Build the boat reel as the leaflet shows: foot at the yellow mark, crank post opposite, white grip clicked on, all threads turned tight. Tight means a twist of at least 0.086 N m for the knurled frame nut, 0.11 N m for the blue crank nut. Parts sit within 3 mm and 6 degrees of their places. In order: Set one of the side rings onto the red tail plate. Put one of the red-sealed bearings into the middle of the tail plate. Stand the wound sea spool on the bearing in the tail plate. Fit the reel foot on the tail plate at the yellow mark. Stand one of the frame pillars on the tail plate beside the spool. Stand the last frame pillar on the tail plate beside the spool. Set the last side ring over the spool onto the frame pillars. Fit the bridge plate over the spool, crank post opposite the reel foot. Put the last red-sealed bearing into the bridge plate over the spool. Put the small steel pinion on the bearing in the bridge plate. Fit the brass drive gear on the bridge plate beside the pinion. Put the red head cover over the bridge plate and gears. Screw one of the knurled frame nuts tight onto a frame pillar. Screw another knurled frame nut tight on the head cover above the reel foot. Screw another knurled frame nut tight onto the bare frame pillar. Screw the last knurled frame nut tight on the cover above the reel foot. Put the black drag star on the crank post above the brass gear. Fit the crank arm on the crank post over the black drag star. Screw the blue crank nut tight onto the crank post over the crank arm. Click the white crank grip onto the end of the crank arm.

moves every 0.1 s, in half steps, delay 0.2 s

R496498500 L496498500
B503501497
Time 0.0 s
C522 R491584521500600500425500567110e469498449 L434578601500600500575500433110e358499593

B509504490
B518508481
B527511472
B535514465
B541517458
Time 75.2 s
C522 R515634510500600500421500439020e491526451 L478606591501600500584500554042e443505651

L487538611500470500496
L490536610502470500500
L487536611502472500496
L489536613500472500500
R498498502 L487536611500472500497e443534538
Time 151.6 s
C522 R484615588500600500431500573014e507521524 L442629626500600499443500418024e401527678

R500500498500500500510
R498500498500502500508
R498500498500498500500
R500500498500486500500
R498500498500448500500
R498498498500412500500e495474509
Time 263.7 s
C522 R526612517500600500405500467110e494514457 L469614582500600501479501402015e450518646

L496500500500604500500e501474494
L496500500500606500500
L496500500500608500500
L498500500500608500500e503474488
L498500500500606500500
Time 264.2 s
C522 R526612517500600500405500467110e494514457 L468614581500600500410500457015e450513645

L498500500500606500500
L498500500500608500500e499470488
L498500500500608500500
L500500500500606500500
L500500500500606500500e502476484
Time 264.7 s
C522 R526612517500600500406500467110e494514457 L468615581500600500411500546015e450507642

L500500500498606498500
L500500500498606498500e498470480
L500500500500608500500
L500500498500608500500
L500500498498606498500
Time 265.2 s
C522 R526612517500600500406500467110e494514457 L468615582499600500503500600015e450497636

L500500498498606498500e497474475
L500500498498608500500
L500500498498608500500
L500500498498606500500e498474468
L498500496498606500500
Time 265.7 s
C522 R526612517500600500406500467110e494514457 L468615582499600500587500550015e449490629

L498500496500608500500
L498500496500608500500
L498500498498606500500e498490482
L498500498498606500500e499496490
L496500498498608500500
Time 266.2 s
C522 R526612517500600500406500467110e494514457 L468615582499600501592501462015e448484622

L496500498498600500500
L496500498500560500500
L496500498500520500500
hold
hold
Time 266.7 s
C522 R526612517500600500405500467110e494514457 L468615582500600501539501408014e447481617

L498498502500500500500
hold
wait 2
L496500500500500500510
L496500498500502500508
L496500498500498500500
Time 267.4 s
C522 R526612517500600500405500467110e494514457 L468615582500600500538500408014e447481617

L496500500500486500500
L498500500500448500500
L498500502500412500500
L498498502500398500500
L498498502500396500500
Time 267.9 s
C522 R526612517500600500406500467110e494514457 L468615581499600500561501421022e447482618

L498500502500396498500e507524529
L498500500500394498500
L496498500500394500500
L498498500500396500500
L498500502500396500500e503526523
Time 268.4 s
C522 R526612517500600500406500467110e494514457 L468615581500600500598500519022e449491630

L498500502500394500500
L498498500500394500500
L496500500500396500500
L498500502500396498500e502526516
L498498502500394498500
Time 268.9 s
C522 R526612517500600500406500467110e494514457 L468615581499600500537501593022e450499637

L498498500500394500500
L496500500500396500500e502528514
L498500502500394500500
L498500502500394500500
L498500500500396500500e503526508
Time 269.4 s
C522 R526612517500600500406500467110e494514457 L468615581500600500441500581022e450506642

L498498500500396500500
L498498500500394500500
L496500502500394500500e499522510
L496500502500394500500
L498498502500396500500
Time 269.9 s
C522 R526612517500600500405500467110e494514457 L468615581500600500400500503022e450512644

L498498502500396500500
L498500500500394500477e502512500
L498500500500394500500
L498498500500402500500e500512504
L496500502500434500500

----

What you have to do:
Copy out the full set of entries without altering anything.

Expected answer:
Build the boat reel as the leaflet shows: foot at the yellow mark, crank post opposite, white grip clicked on, all threads turned tight. Tight means a twist of at least 0.086 N m for the knurled frame nut, 0.11 N m for the blue crank nut. Parts sit within 3 mm and 6 degrees of their places. In order: Set one of the side rings onto the red tail plate. Put one of the red-sealed bearings into the middle of the tail plate. Stand the wound sea spool on the bearing in the tail plate. Fit the reel foot on the tail plate at the yellow mark. Stand one of the frame pillars on the tail plate beside the spool. Stand the last frame pillar on the tail plate beside the spool. Set the last side ring over the spool onto the frame pillars. Fit the bridge plate over the spool, crank post opposite the reel foot. Put the last red-sealed bearing into the bridge plate over the spool. Put the small steel pinion on the bearing in the bridge plate. Fit the brass drive gear on the bridge plate beside the pinion. Put the red head cover over the bridge plate and gears. Screw one of the knurled frame nuts tight onto a frame pillar. Screw another knurled frame nut tight on the head cover above the reel foot. Screw another knurled frame nut tight onto the bare frame pillar. Screw the last knurled frame nut tight on the cover above the reel foot. Put the black drag star on the crank post above the brass gear. Fit the crank arm on the crank post over the black drag star. Screw the blue crank nut tight onto the crank post over the crank arm. Click the white crank grip onto the end of the crank arm.

moves every 0.1 s, in half steps, delay 0.2 s

R496498500 L496498500
B503501497
Time 0.0 s
C522 R491584521500600500425500567110e469498449 L434578601500600500575500433110e358499593

B509504490
B518508481
B527511472
B535514465
B541517458
Time 75.2 s
C522 R515634510500600500421500439020e491526451 L478606591501600500584500554042e443505651

L487538611500470500496
L490536610502470500500
L487536611502472500496
L489536613500472500500
R498498502 L487536611500472500497e443534538
Time 151.6 s
C522 R484615588500600500431500573014e507521524 L442629626500600499443500418024e401527678

R500500498500500500510
R498500498500502500508
R498500498500498500500
R500500498500486500500
R498500498500448500500
R498498498500412500500e495474509
Time 263.7 s
C522 R526612517500600500405500467110e494514457 L469614582500600501479501402015e450518646

L496500500500604500500e501474494
L496500500500606500500
L496500500500608500500
L498500500500608500500e503474488
L498500500500606500500
Time 264.2 s
C522 R526612517500600500405500467110e494514457 L468614581500600500410500457015e450513645

L498500500500606500500
L498500500500608500500e499470488
L498500500500608500500
L500500500500606500500
L500500500500606500500e502476484
Time 264.7 s
C522 R526612517500600500406500467110e494514457 L468615581500600500411500546015e450507642

L500500500498606498500
L500500500498606498500e498470480
L500500500500608500500
L500500498500608500500
L500500498498606498500
Time 265.2 s
C522 R526612517500600500406500467110e494514457 L468615582499600500503500600015e450497636

L500500498498606498500e497474475
L500500498498608500500
L500500498498608500500
L500500498498606500500e498474468
L498500496498606500500
Time 265.7 s
C522 R526612517500600500406500467110e494514457 L468615582499600500587500550015e449490629

L498500496500608500500
L498500496500608500500
L498500498498606500500e498490482
L498500498498606500500e499496490
L496500498498608500500
Time 266.2 s
C522 R526612517500600500406500467110e494514457 L468615582499600501592501462015e448484622

L496500498498600500500
L496500498500560500500
L496500498500520500500
hold
hold
Time 266.7 s
C522 R526612517500600500405500467110e494514457 L468615582500600501539501408014e447481617

L498498502500500500500
hold
wait 2
L496500500500500500510
L496500498500502500508
L496500498500498500500
Time 267.4 s
C522 R526612517500600500405500467110e494514457 L468615582500600500538500408014e447481617

L496500500500486500500
L498500500500448500500
L498500502500412500500
L498498502500398500500
L498498502500396500500
Time 267.9 s
C522 R526612517500600500406500467110e494514457 L468615581499600500561501421022e447482618

L498500502500396498500e507524529
L498500500500394498500
L496498500500394500500
L498498500500396500500
L498500502500396500500e503526523
Time 268.4 s
C522 R526612517500600500406500467110e494514457 L468615581500600500598500519022e449491630

L498500502500394500500
L498498500500394500500
L496500500500396500500
L498500502500396498500e502526516
L498498502500394498500
Time 268.9 s
C522 R526612517500600500406500467110e494514457 L468615581499600500537501593022e450499637

L498498500500394500500
L496500500500396500500e502528514
L498500502500394500500
L498500502500394500500
L498500500500396500500e503526508
Time 269.4 s
C522 R526612517500600500406500467110e494514457 L468615581500600500441500581022e450506642

L498498500500396500500
L498498500500394500500
L496500502500394500500e499522510
L496500502500394500500
L498498502500396500500
Time 269.9 s
C522 R526612517500600500405500467110e494514457 L468615581500600500400500503022e450512644

L498498502500396500500
L498500500500394500477e502512500
L498500500500394500500
L498498500500402500500e500512504
L496500502500434500500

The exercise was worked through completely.